Violeta	enrojeció	brevemente.
—A	ver,	que	tampoco	es	para	tanto.	La	relación	aquella	estaba	condenada
de	todos	modos.	Lo	único	que	hice	fue	darme	una	alegría	al	cuerpo.	Además,
que	yo	no	soy	la	única.	Que	Rosa	bien	que	se	estuvo	tirando	a	Jose	todo	cuarto
de	carrera	mientras	Susana	estaba	de	Erasmus.
Rosa	abrió	la	boca	como	si	acabase	de	decir	algo	escandaloso.
—¡Eso	no	es	verdad!	Te…	te	dije	que	lo	mantuvieras	en	secreto	y	me	lo
prometiste.
—¿Qué	más	da?	Si	han	pasado	ya	muchísimos	años	y	Jose	y	Susana	ya	no
están	juntos.
—Igual	tuvo	algo	que	ver…	—dijo	Cristina.
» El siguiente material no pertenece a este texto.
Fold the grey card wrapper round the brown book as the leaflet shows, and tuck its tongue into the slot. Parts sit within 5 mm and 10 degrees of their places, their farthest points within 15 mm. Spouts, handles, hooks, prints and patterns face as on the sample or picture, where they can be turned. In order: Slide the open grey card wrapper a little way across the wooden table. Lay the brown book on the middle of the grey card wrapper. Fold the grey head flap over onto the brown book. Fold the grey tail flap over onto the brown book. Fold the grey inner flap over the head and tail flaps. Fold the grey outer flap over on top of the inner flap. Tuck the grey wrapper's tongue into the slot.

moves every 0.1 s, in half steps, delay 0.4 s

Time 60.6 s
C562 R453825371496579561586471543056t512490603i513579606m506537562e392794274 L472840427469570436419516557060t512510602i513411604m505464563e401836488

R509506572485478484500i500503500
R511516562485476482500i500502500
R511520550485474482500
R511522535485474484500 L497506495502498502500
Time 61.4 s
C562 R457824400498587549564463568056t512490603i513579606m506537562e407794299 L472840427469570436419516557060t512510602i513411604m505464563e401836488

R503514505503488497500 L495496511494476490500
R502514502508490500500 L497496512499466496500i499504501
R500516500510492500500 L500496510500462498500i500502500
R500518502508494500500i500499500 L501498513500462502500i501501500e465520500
Martina	negó	con	la	cabeza.	Había	oído	antes	algo	parecido.	Violeta	se	lo
había	contado	una	noche,	años	atrás,	porque	le	había	llegado	el	cuento	de	que
Jose	y	Susana	acababan	de	cortar.	Violeta	decía	que	estaba	segura	de	que	Jose	y
Rosa	estaban	acostándose,	y	que	por	eso	Susana	le	había	puesto	las	maletas	en
la	calle.
Durante	 un	 instante,	 la	 voz	 de	 Sonia	 hablándole	 de	 las	 mentiras	 que
conllevaba	 la	 falta	de	valentía	en	una	 relación	monógama	 le	 llenó	 los	oídos.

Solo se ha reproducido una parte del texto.